El rescate es equivalente a un salvoconducto concedido por el soberano del captor y obligatorio para los demás comandantes de buques armados, públicos o particulares, tanto de la nación del captor, como de las potencias aliadas. Este salvoconducto exige que el buque no salga de la ruta ni exceda el plazo estipulado, si accidentes mayores no le fuerzan a ello.

Si el buque rescatado naufragase antes de llegar al puerto, se debería, sin embargo, el rescate; esto es, el precio estipulado por la restitución, a menos que expresamente se hubiese pactado lo contrario. Cuando se estipula esta condición para el pago, debe limitarse al caso de pérdida total por naufragio, y no al de encallar en la costa.
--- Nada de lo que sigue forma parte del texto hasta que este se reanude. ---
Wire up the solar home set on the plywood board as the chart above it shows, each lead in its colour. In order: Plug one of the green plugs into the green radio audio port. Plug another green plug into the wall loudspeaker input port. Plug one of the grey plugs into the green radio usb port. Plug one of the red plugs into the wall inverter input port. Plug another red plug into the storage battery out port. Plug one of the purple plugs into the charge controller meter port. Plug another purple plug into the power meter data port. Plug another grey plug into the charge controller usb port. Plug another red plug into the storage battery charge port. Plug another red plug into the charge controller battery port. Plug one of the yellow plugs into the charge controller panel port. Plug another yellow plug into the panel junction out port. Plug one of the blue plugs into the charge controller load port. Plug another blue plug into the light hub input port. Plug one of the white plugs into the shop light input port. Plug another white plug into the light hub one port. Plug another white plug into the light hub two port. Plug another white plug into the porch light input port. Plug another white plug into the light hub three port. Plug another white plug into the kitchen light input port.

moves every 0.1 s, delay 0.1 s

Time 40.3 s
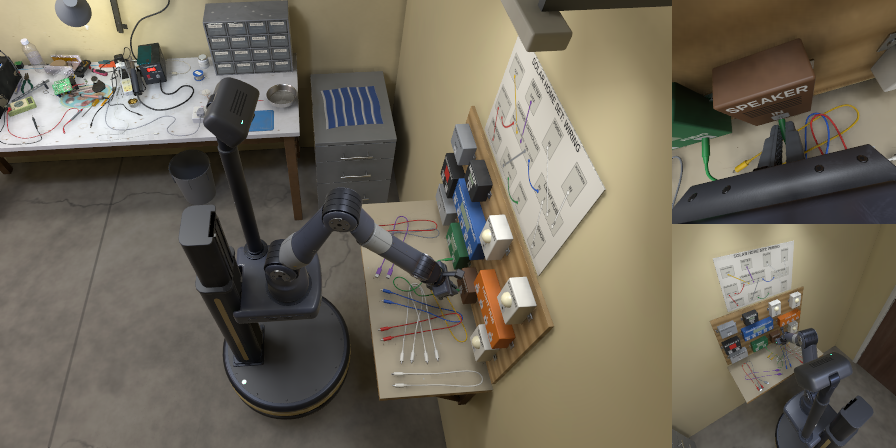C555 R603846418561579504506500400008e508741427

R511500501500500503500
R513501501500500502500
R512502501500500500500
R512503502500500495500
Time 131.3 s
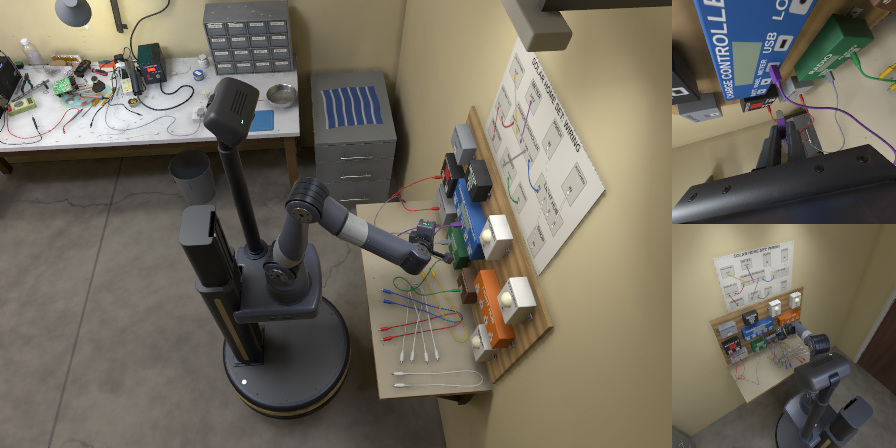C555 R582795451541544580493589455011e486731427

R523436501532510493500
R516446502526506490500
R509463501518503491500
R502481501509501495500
En este último caso se presumiría que se había hecho voluntariamente encallar la nave, para eludir el pago del rescate, salvando la carga.

Si el buque es apresado de nuevo fuera de la ruta o después del plazo prescrito, y es condenado como presa legítima, se   —305→   duda si los deudores del rescate permanecen obligados al pago. La práctica, según Valin, es que cesa la obligación de los deudores, y el precio del rescate se deduce del producto de la presa y se da al primer captor. Si el captor mismo es apresado con el pagaré del rescate, pasando éste a poder del enemigo, queda cancelada la deuda.
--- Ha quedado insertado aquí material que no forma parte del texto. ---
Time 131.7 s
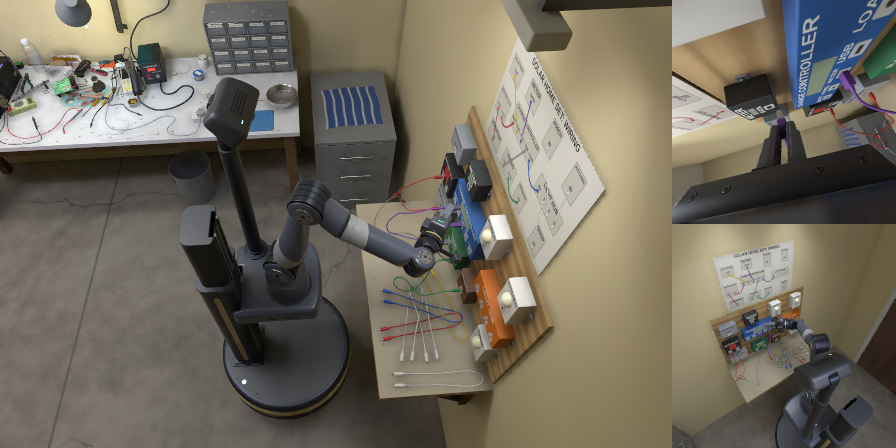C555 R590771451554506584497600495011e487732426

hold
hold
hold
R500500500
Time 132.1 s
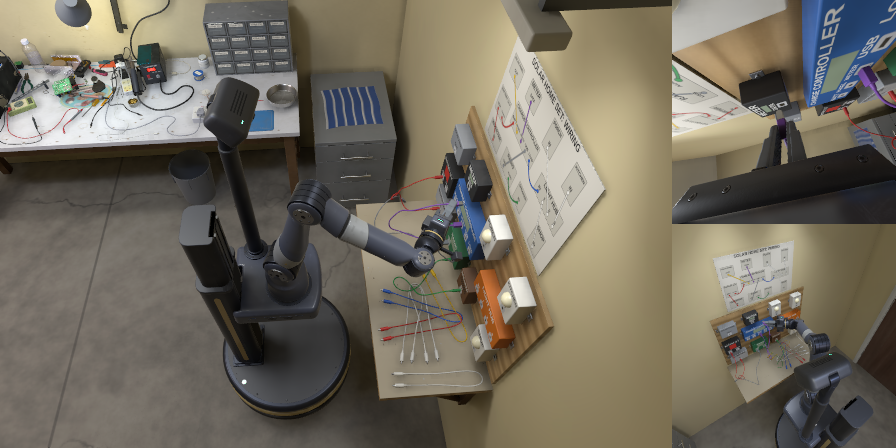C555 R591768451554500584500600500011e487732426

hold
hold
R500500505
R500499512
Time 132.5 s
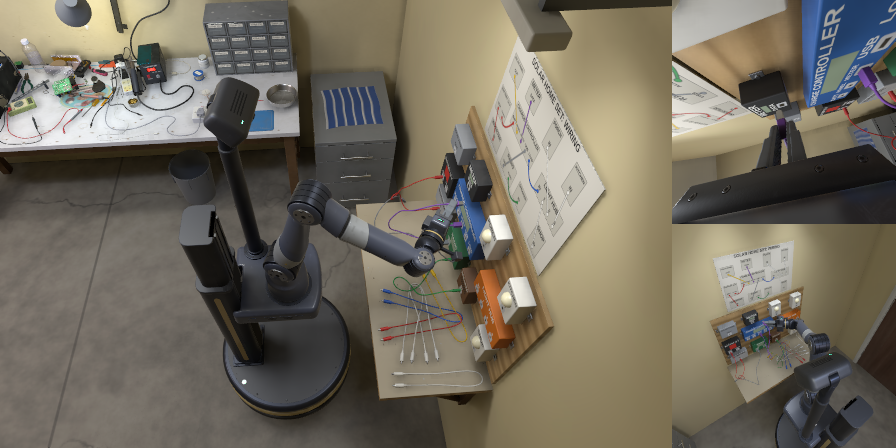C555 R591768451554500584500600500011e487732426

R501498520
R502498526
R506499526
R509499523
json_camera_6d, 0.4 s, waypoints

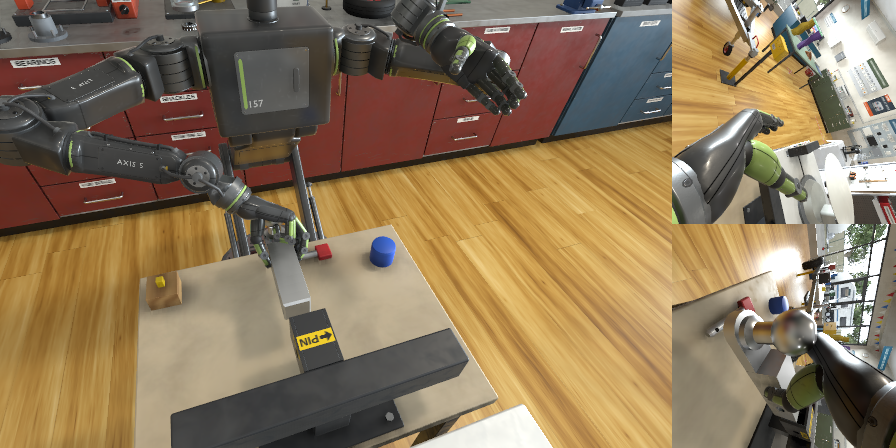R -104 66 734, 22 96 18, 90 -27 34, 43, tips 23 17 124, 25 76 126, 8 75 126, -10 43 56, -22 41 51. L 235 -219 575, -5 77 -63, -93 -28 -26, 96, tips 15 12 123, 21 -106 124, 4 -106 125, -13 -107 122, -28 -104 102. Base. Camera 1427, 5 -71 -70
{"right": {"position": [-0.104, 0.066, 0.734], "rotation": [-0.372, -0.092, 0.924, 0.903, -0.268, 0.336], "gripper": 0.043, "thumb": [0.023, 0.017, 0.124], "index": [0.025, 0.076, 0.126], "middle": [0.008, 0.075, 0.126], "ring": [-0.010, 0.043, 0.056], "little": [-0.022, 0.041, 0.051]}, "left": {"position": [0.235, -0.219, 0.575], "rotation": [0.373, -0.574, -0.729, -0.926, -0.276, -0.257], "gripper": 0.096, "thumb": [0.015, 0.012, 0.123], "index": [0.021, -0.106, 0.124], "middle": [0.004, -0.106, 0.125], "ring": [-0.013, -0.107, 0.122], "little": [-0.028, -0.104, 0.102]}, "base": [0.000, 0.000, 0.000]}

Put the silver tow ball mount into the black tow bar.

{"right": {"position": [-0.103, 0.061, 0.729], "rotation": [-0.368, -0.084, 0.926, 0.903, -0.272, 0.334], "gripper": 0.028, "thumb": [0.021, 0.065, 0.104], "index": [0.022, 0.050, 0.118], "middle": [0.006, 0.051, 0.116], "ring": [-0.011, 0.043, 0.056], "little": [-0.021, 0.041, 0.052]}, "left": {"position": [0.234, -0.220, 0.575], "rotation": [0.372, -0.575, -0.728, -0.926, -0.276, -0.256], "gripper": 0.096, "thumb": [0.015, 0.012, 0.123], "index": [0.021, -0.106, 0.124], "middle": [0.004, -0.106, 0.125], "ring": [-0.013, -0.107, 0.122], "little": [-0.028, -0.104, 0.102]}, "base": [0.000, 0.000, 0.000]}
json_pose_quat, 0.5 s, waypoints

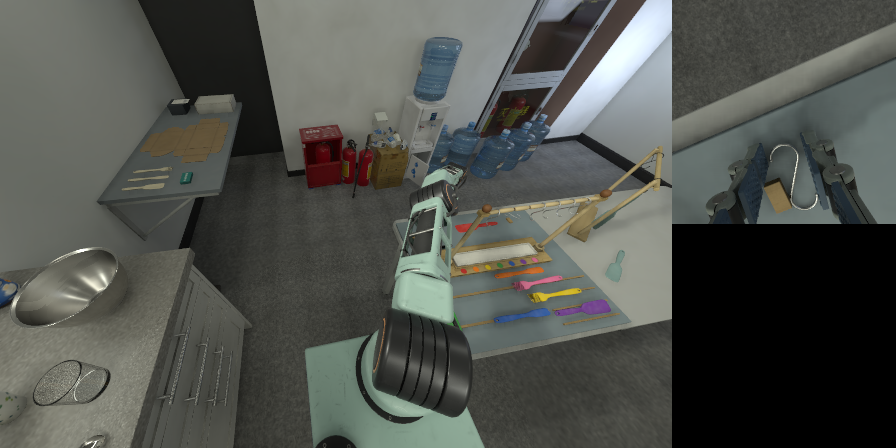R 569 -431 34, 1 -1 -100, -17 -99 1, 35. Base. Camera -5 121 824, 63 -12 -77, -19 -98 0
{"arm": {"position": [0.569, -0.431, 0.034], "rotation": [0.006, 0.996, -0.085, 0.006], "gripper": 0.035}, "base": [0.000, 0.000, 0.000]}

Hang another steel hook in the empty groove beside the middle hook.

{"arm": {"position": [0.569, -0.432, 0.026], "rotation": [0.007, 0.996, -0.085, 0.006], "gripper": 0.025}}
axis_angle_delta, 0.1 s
Danse a veces rehenes para la seguridad de estos contratos, y si mueren o se escapan, no por eso se extingue la obligación de los deudores. En Francia se observa que cuando un buque nacional se rescata dejando rehenes, los jueces del almirantazgo embargan la nave y la carga para compeler a los dueños a obtener la libertad de los rehenes, pagando el rescate, providencia digna de ser imitada.

No puede hacerse legítimamente un contrato de rescate algún tiempo después del apresamiento y a consecuencia de un nuevo viaje emprendido con este principal objeto. Semejante viaje, según la doctrina de los tribunales americanos, está comprendido en la prohibición general de comerciar con el enemigo, y sujetaría a la nave a la pena de confiscación615.

Durante la guerra no es admisible ninguna acción de un súbdito enemigo en los tribunales británicos, y esta regla se aplica a las acciones fundadas en una escritura de rescate aun en los casos en que el contrato pareciese legítimo, sin embargo de que esta especie de pactos es del número de aquellos que el derecho de la guerra autoriza616. Sería, pues, necesario para la admisión de la demanda a beneficio del captor, que fuese intentada a nombre de los rehenes, y con el objeto de obtener su libertad. Pero esta formalidad sólo se exige en los tribunales británicos, porque en los de Francia y Holanda es práctica corriente admitir los reclamos de los propietarios del pagaré de rescate617.